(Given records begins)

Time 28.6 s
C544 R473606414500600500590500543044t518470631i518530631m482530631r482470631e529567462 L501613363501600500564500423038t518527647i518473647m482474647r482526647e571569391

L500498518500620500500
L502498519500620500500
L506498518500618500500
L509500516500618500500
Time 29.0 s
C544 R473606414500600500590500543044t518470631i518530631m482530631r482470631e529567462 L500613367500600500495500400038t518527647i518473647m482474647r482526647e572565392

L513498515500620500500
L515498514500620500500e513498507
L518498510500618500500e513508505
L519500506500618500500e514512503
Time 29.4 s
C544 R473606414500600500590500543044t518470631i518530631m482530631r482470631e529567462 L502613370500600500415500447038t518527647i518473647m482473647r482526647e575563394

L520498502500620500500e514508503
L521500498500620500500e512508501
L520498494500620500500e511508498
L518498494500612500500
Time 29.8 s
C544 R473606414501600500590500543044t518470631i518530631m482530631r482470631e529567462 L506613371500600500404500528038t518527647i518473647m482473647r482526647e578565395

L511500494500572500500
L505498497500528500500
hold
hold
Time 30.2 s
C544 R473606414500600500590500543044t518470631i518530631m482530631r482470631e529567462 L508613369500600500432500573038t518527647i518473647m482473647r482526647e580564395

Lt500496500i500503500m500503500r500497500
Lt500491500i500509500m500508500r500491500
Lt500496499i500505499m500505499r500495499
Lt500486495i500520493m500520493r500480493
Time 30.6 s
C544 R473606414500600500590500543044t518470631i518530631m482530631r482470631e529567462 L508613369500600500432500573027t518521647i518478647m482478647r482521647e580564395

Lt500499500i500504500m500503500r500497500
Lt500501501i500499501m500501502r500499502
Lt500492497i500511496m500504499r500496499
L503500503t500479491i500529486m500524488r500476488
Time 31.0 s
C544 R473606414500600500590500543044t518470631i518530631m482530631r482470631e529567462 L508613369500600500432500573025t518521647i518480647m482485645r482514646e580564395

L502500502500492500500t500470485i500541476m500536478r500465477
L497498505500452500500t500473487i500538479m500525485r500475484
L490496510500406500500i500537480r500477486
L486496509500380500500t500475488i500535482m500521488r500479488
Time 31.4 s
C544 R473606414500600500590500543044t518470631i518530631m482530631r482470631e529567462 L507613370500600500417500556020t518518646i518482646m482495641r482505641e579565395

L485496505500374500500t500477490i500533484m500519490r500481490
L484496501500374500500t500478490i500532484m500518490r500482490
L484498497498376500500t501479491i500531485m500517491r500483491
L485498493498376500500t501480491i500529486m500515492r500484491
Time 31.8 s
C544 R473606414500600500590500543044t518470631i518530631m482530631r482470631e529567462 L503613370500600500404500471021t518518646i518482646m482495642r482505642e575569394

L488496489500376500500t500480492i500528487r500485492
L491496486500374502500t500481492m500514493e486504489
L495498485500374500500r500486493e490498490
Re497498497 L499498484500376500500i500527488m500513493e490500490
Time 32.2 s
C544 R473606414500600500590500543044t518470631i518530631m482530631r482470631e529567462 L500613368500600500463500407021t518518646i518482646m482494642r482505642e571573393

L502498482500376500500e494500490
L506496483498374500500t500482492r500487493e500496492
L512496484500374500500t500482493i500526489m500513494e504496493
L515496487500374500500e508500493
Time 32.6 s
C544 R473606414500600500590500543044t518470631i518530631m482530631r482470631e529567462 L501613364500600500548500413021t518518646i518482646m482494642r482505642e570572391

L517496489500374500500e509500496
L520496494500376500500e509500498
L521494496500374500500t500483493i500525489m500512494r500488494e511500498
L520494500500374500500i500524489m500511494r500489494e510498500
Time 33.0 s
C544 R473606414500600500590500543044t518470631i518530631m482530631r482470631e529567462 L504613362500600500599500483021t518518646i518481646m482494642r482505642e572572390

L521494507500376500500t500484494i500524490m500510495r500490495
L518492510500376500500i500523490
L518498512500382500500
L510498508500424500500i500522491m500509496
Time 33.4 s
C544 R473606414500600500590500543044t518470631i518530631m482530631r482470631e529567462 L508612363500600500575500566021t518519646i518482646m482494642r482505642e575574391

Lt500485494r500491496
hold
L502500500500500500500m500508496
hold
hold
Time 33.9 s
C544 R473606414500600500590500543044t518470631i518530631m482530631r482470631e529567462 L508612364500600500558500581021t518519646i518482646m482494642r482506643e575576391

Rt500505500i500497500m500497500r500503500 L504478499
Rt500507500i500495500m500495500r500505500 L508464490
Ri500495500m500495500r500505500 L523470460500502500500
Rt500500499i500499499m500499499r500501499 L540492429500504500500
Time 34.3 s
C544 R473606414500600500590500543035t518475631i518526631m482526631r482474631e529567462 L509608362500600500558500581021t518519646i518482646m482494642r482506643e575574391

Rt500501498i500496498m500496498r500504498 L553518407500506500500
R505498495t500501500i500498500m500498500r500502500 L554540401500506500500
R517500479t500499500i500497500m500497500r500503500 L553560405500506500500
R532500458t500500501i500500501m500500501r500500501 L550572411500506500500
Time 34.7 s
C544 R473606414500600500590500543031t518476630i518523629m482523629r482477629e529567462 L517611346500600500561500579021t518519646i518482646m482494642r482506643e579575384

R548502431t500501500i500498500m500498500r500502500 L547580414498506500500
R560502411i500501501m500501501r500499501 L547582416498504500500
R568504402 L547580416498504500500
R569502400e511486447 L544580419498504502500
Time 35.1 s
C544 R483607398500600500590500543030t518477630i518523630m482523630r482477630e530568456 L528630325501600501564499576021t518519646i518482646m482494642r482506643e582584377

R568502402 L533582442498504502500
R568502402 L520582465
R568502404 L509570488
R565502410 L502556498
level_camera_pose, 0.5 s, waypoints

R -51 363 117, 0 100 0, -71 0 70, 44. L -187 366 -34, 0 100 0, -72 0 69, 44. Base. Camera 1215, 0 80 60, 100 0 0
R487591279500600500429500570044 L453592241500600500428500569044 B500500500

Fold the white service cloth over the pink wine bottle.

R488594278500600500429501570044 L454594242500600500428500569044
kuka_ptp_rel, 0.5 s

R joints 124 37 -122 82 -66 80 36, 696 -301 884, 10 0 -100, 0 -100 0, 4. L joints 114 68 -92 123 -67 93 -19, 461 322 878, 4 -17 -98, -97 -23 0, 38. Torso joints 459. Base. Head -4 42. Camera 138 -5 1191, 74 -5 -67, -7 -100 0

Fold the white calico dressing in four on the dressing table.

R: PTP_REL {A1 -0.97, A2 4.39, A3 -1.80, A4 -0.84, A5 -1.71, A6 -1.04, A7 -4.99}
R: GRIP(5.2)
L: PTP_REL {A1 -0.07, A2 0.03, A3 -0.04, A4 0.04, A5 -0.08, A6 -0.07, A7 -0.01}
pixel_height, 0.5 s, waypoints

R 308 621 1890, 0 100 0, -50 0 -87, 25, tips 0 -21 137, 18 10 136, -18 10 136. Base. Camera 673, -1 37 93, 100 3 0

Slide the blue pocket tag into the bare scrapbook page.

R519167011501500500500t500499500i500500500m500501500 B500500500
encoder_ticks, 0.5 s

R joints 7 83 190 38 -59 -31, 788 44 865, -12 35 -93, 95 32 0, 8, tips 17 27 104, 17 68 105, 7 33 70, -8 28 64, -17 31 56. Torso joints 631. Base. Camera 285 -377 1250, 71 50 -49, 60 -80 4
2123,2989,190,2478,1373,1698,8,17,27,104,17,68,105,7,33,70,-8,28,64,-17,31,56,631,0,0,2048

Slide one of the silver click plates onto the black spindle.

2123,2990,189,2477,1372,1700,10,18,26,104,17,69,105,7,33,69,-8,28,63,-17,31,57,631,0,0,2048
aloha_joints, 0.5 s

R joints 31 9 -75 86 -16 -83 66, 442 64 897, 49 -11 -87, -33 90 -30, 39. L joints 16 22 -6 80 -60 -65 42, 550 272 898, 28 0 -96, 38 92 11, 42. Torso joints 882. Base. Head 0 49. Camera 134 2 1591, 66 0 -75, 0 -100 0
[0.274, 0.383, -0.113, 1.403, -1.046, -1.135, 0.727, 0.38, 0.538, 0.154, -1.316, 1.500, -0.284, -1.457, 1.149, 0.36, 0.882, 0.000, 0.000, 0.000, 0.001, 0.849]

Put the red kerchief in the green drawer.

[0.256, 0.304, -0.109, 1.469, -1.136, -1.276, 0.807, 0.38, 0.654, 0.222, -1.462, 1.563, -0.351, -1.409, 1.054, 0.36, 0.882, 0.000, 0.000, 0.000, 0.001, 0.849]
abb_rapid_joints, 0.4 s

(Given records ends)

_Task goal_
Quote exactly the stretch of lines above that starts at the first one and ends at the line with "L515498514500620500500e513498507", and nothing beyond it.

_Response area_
Time 28.6 s
C544 R473606414500600500590500543044t518470631i518530631m482530631r482470631e529567462 L501613363501600500564500423038t518527647i518473647m482474647r482526647e571569391

L500498518500620500500
L502498519500620500500
L506498518500618500500
L509500516500618500500
Time 29.0 s
C544 R473606414500600500590500543044t518470631i518530631m482530631r482470631e529567462 L500613367500600500495500400038t518527647i518473647m482474647r482526647e572565392

L513498515500620500500
L515498514500620500500e513498507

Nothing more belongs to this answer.